You have discovered that IEEE standard floating point numbers have two distinct zeros: 0.0 and -0.0.  They compare `==` even though they are not `===`.  If you want to consider +0.0 and -0.0 to be the same, use `==` or `!=` not `===`  or `!==` when testing floating point values (the other comparisons <=, <, >=, > treat the two zeros as a single value).

[Tamas Papp]

This is not Julia-specific, but what the IEEE floating point standard
requires. One rationale, I guess, could be a form of sign preservation
(signbit(x)==signbit(round(x))), although of course abs(sign(-0.0))==0.

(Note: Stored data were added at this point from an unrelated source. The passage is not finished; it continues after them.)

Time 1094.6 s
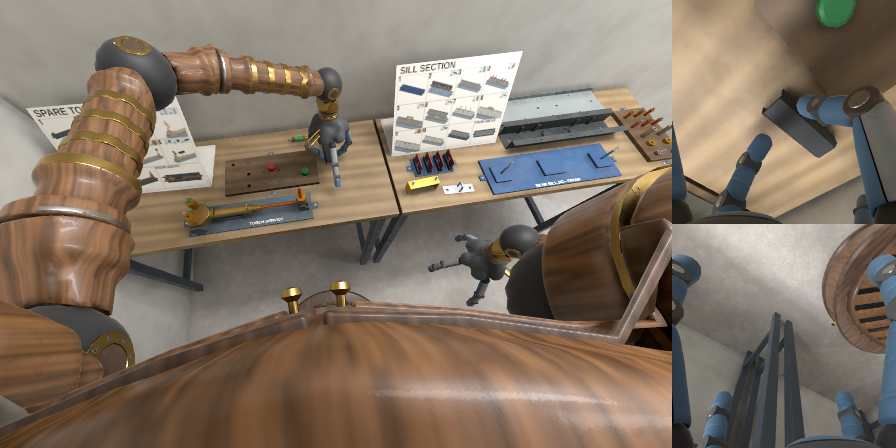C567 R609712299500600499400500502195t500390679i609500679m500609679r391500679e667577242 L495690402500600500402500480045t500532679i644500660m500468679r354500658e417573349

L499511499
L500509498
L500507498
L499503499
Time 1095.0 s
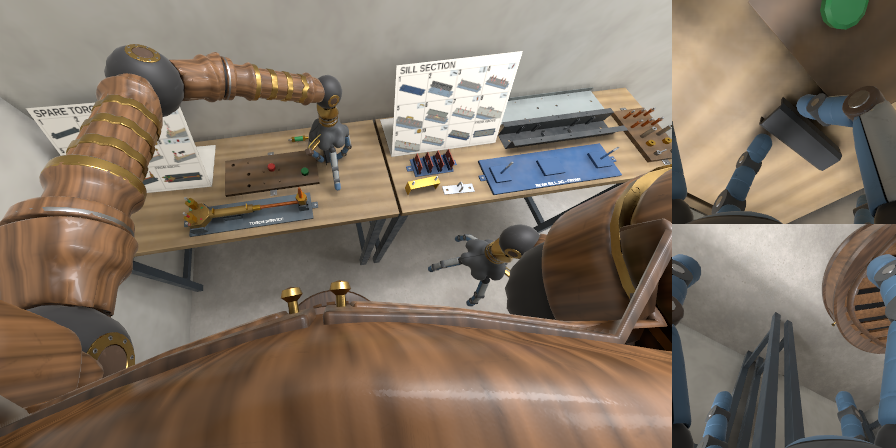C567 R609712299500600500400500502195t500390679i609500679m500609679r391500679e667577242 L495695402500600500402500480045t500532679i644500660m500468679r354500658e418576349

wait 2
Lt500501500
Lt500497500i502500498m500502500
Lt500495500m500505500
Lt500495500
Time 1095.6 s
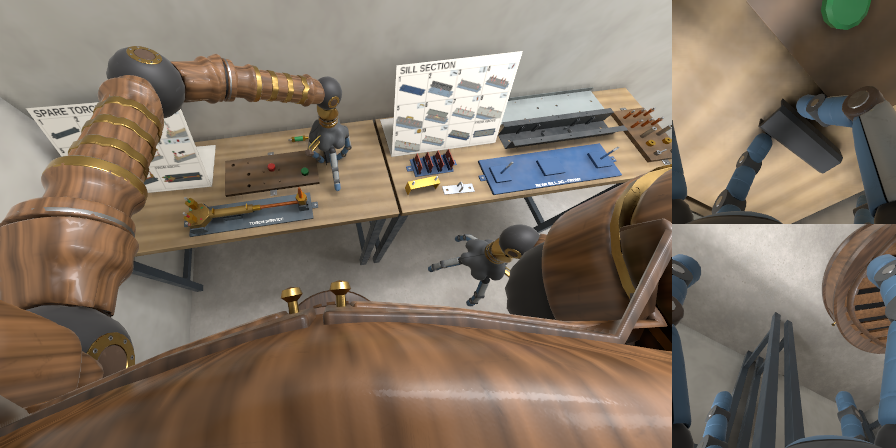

Negative zeros make some computations more convenient, but can also be
the source of subtle bugs (like the issue you ran into). It's one of
those things that is good to know about, but perhaps more of a nuisance
than a feature unless you are working with algorithms that exploit the
properties of the extended real line and you have really thought it
through. For an example of code that uses the extended real line
elegantly, look at DSYEVR in LAPACK.

Best,

Tamas

[David P. Sanders]

You can avoid the problem using

round(Int, x)

Which returns the result as an integer. Integers do not have this situation (difference between +0.0 and -0.0)

[Milan Bouchet-Valat]

Le mardi 19 avril 2016 à 22:10 -0700, Jeffrey Sarnoff a écrit :
> Hi,
>
> You have discovered that IEEE standard floating point numbers have
> two distinct zeros: 0.0 and -0.0.  They compare `==` even though they
> are not `===`.  If you want to consider +0.0 and -0.0 to be the same,
> use `==` or `!=` not `===`  or `!==` when testing floating point
> values (the other comparisons <=, <, >=, > treat the two zeros as a
> single value).

There's actually an open issue about what to do with -0.0 and NaN in
Dicts: https://github.com/JuliaLang/julia/issues/9381

It turns out it's very hard to find a good solution.


Regards

[Stefan Karpinski]

IEEE has not made the programming language designer's life easy here.

[Andrew Gibb]

On Wednesday, 20 April 2016 15:18:06 UTC+1, Stefan Karpinski wrote:

IEEE has not made the programming language designer's life easy here.

Perhaps it's a subtle attempt to incentivise more designers of mathematical programming languages into IEEE standards committees?!